Es gehört zu den zentralen Verdiensten der Darstellung, dass Lichtenstern als letzten Teil ihrer Arbeit die Rezeption Moores exemplarisch vor Augen führt, denn nicht zuletzt hier zeigt sich die herausragende Stellung des Künstlers innerhalb der Skulptur des 20. Jahrhunderts, die sich auf dieser Ebene mit der Bedeutung Picassos vergleichen lässt. Zugleich stellt die Verfasserin fest: "Henry Moores globale Wirkung vollzog sich in keinem Land auf so vielschichtige Weise wie im zweigeteilten Deutschland." (321) Lichtenstern stellt für Westdeutschland KünstlerInnen wie Karl Hartung, Bernhard Heiliger, Brigitte und Martin Matschinsky-Denninghoff und Toni Stadler als Rezipienten Moores vor, die vor allem an der biomorph-abstrakten Seite des Briten interessiert gewesen seien; ausgesprochen erhellend ist allerdings die ostdeutsche Rezeption (321-348), wobei sich das kunstkritische Bild Moores vom "Feind" zum "Erblasser" und zum "sozialistischen Weggefährten" wandelte und hier die gegenständlich-abbildhafte Seite Moores im Vordergrund stand. Fritz Cremer, Theo Balden, René Graetz oder Wieland Förster werden von der Autorin in diesem ersten Überblick nicht nur auf der Ebene der Skulptur sondern teilweise auch der Zeichnung angesprochen. Angestoßen ist damit eine wichtige Fragestellung zur deutschen Kunstgeschichte nach 1945, die auch in die Bereiche einer kulturpessimistischen oder antidekadenten Modernekritik ausgelotet werden könnte, in jedem Fall aber aufgenommen und weitergeführt werden sollte.

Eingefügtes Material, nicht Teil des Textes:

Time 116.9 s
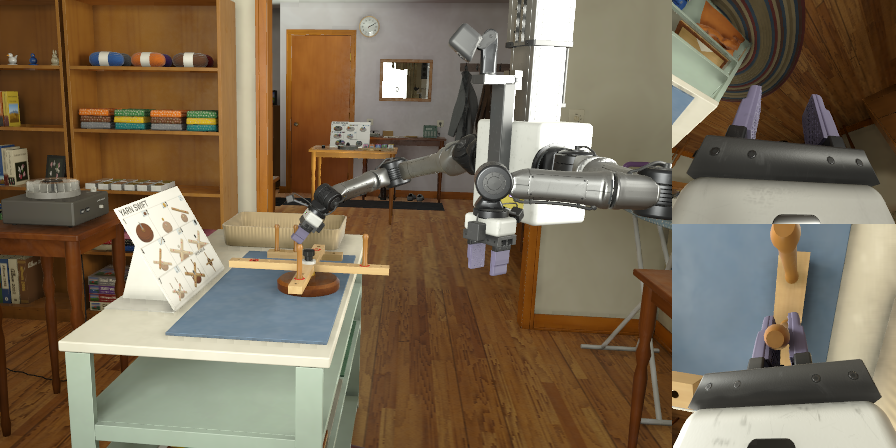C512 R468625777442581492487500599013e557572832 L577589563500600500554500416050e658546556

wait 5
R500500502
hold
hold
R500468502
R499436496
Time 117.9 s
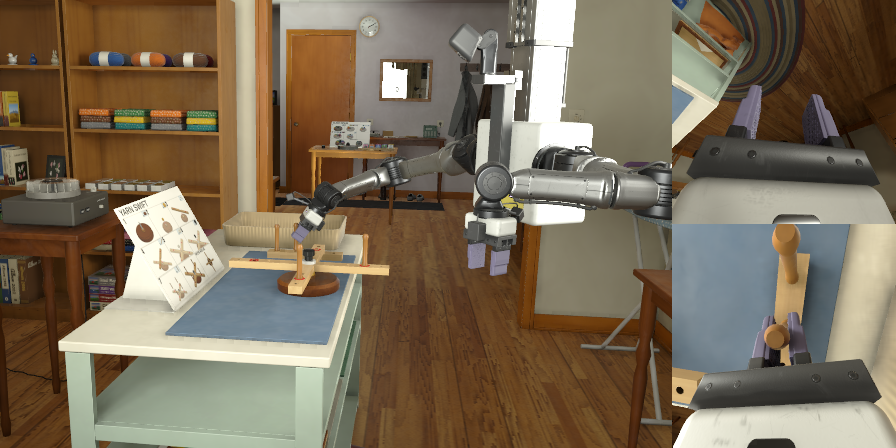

Die vorgelegte, reich bebilderte und anschaulich geschriebene Monografie erweckt Moore zu neuem Leben und macht deutlich, dass es sich um einen wieder zu entdeckenden Giganten der Kunst des 20. Jahrhunderts handelt, dessen Ansätze und Auffassungen für ein Verständnis moderner Skulptur unabdingbar sind. Man sollte Moore aber auch vor dem Hintergrund der zeitgenössischen Bildhauerei im Gedächtnis haben.
Anmerkungen:
[1] Henry Moore: Schriften und Skulpturen, hg. und eingeleitet von Werner Hofmann, Frankfurt/M. 1959.
[2] Silke Wenk: Henry Moore. Two Large Forms. Eine Allegorie des modernen Sozialstaates, Frankfurt/M. 1997.
[3] Christa Lichtenstern: Henry Moore. Zweiteilig Liegende I. Landschaft wird Figur, Frankfurt/M. / Leipzig 1994.